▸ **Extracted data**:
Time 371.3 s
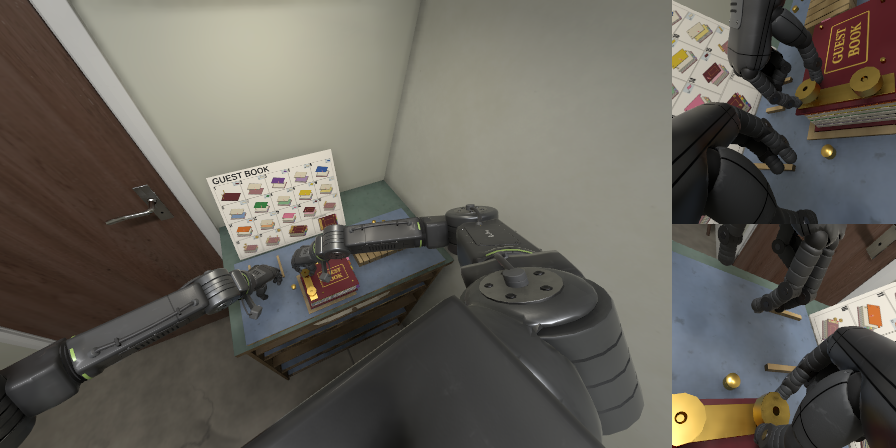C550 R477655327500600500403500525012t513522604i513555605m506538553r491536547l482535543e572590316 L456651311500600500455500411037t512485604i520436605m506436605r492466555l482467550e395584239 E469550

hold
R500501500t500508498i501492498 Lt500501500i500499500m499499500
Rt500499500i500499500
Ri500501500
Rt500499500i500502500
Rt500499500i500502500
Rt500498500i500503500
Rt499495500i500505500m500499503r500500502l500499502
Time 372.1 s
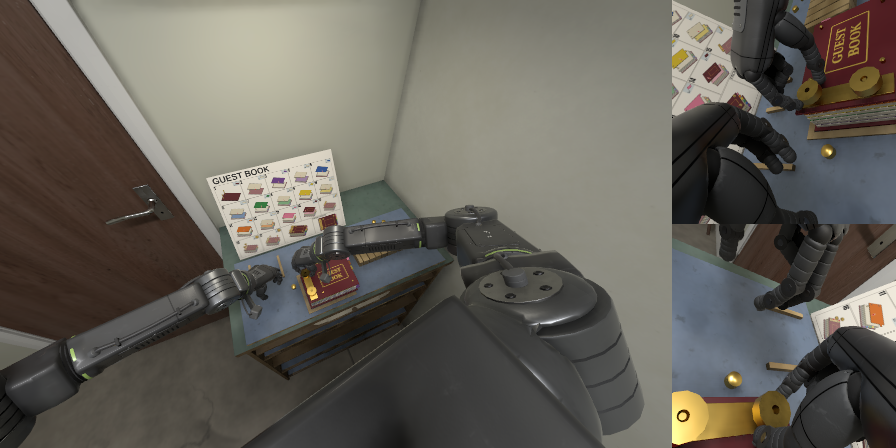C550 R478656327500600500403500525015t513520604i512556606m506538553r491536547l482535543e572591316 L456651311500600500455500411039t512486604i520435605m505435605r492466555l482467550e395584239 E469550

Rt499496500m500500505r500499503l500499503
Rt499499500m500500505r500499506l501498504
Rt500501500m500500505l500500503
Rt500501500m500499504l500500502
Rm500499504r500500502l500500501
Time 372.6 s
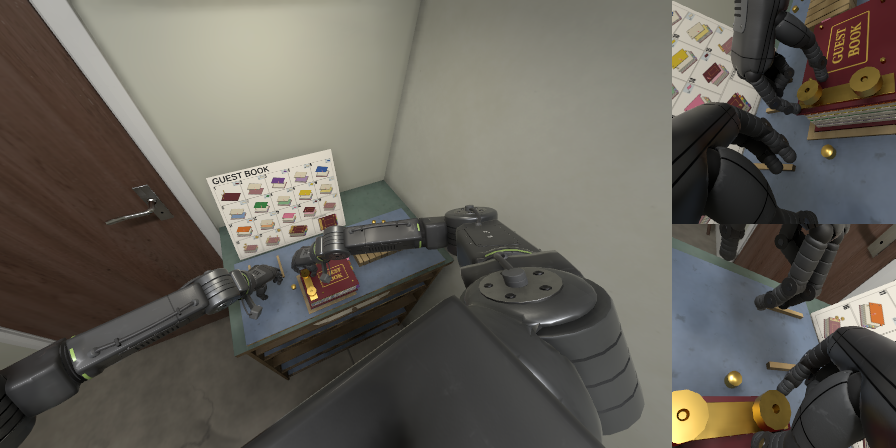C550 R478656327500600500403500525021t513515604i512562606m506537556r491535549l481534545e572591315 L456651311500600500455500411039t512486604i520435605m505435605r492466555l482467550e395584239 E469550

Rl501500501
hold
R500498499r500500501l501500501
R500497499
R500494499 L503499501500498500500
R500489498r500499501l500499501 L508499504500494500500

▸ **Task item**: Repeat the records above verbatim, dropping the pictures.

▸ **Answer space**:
Time 371.3 s
C550 R477655327500600500403500525012t513522604i513555605m506538553r491536547l482535543e572590316 L456651311500600500455500411037t512485604i520436605m506436605r492466555l482467550e395584239 E469550

hold
R500501500t500508498i501492498 Lt500501500i500499500m499499500
Rt500499500i500499500
Ri500501500
Rt500499500i500502500
Rt500499500i500502500
Rt500498500i500503500
Rt499495500i500505500m500499503r500500502l500499502
Time 372.1 s
C550 R478656327500600500403500525015t513520604i512556606m506538553r491536547l482535543e572591316 L456651311500600500455500411039t512486604i520435605m505435605r492466555l482467550e395584239 E469550

Rt499496500m500500505r500499503l500499503
Rt499499500m500500505r500499506l501498504
Rt500501500m500500505l500500503
Rt500501500m500499504l500500502
Rm500499504r500500502l500500501
Time 372.6 s
C550 R478656327500600500403500525021t513515604i512562606m506537556r491535549l481534545e572591315 L456651311500600500455500411039t512486604i520435605m505435605r492466555l482467550e395584239 E469550

Rl501500501
hold
R500498499r500500501l501500501
R500497499
R500494499 L503499501500498500500
R500489498r500499501l500499501 L508499504500494500500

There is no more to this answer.